BaFin updates AML guidance

The German Financial Services Supervisory Authority, BaFin, has published a revised version of its interpretation and application guidance (Auslegungs- und Anwendungshinweise, AuAs) on the German Anti-Money Laundering Act (Geldwäschegesetz, GwG). The AuAs reflect BaFin’s administrative practice in relation to the application of the GwG. While the AuAs are, strictly speaking, not legally binding, they are considered to have a de-facto binding effect. Therefore, changes to the AuAs may generally have a significant impact on financial institutions.

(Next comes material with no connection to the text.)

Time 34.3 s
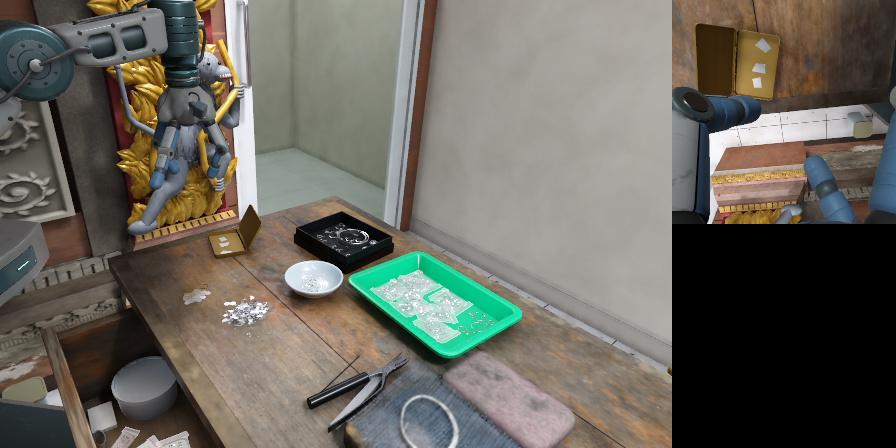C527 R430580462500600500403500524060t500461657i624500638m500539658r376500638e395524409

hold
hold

The below is an overview of five key changes:

1. Money laundering reporting officer (MLRO): Obliged entities are required to appoint an MLRO, who is – by law – required to carry out his/her activities in Germany. The interpretation of this requirement has often been the subject of debates in practice, as BaFin had previously recognised that the MLRO function can be outsourced to foreign parent undertakings or head offices.
   • BaFin has now clarified that the “appointment of the deputy MLRO abroad is permitted as long as the deputy carries out his/her activities in Germany when deputising”. 
   • BaFin arguably continues to permit a delegation of the MLRO function to a foreign parent undertaking. This delegation is now expressly classified as outsourcing.
2. Re-KYC: Compared to other EU AML supervisors, BaFin has in the past taken a comparatively lenient approach to updating KYC information. In light of the upcoming stricter requirements of the European Anti-Money Laundering Regulation (AMLR – see our extensive navigator), the Re-KYC cycles are now increased significantly as follows:
   • Low risk clients: risk adequate intervals (used to be after 15 years);
   • Normal risk clients (i.e. neither low nor high risk): up to five years (used to be after ten years); and
   • High risk clients: every year (used to be after two years).
3. Suspicious activity reporting (SARs): Obliged entities are required to notify the Financial Intelligence Unit (FIU) immediately after becoming aware of facts that may indicate money laundering. Certain triggers for SARs and subsequent obligations have now been clarified:
   • BaFin has published separate guidance on SAR reporting, clarifying among others the deadlines for reporting and the critieria for the completeness of SARs. 
   • BaFin has also clarified that an inconsistency notice to the transparency register (section 23a GwG) relating to the relevant ultimate beneficial owner does not automatically trigger the necessity to file a SAR.
   • Section 46(1) GwG states that obligated entities are only allowed to carry out a transaction “at the earliest” on the third working days after submission of the SAR. This has now been clarified by BaFin, following a number of court decisions in this respect. In principle, obliged entities shall now carry out a transaction after the end of the third working day following the SAR, unless the FIU or the public prosecutor’s office has prohibited the transaction. 
4. Outsourcing: BaFin has clarified that the delegation of internal safeguards as defined in section 6 GwG (such as the appointment of an MLRO or the assessment of the reliability of employees) always qualifies as the outsourcing of a critical/important function. Banks in particular will, therefore, need to comply with the additional requirements stipulated by the EBA and BaFin’s MaRisk in this respect. BaFin has also confirmed that the delegation of tasks and activities to the parent undertaking or head office qualifies as outsourcing.
5. Branches: For branches of EU firms, it has previously not been fully clear who should act as the “member of the management body responsible for AML”. Such branches have a permanent representative and not a full management body. BaFin has now clarified that the permanent representative of the branch shall be the member of the management body responsible for AML.